As far as programming in Haskell goes, my next milestone came when I read Jack Kelly’s brilliant article Text-Mode Games as First Haskell Projects. It lit a fire in me and I sat down to try it out. I didn’t get extraordinarily far, but I wrote a tiny game-like creature that could spawn monsters for the player to encounter and attack, or run away from, complete with randomized hit points and attack damage. I still didn’t feel like I was ready to be useful with Haskell, but making a tiny effort to at least have fun was refreshing.
The real breakthrough came after I got laid off in October of 2023 and went freelance.
Duckrabbit Solutions offers a range of software, systems, and data engineering services. I have a particular interest in investigating and documenting legacy code and helping small or inexperienced teams get a handle on stuff that’s big, old, and critical. If your organization has something scary and weird that you need help understanding, whether it’s an internal app, a legacy database, or a subtle business process, send me an email and tell me about it.

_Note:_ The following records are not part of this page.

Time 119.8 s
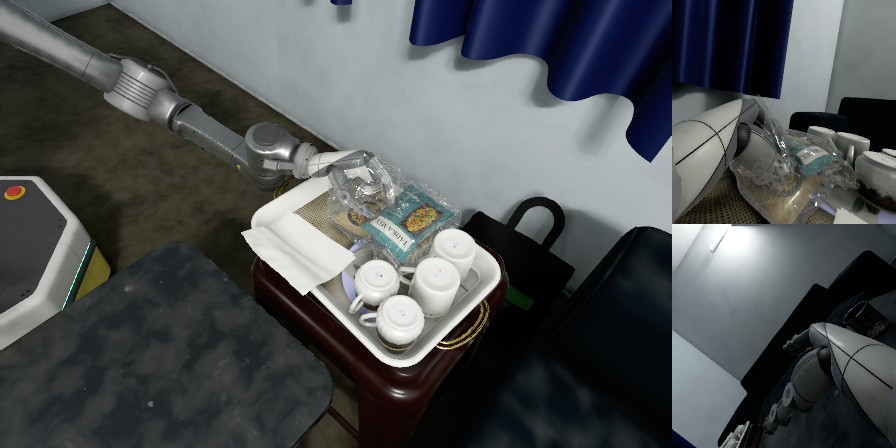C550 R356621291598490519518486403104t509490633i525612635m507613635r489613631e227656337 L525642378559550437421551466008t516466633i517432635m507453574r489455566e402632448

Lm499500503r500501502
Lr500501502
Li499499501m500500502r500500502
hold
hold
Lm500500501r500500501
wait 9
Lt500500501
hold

To my amazement and gratitude, my first client came calling quickly, thanks to 10+ years of posting on a niche messageboard. I negotiated an hourly rate so I needed to start tracking my time. I threw together a tiny schema for time tracking in SQLite and wrote a hasty shell script to clock in and out with. I handled my reporting needs for submitting my invoices by composing appropriate queries in the SQLite repl and hitting the up arrow. I knew I wanted to write a real program to handle this stuff, and I started writing it in January. In Haskell.
I succeeded. I wrote an honest-to-gosh real, useful Haskell program. It parses command-line options and talks to the database, like a real program. I can clock in and clock out and backfill hours I missed tracking. It converts UTC times to my time zone. It can print hours reports grouped by day or month. It passes functions into functions. It has data types for my client accounts and for time entries and for the various operations that can be run. It doesn’t do any fancy M word stuff. It’s all in one file. It’s not pretty, and I don’t think it has great discipline about boundaries yet. But it compiles, and when I want to change something, the compiler helps. My white whale since I was 19, a useful program in Haskell, finally harpooned.
What fascinated me about Haskell when I was still a teenager? Who knows. I had been coding with increasing enthusiasm since I was 10 or 11 but I was no wunderkind. I certainly hadn’t attained anything like the skill or, more importantly, taste I had after just a few years in the working world. What I like about it today is that it’s quite natural to program in Haskell by building a declarative model of your domain data, writing pure functions over that data, and interacting with the real world at the program’s boundaries. That’s my favorite way to work, Haskell or not.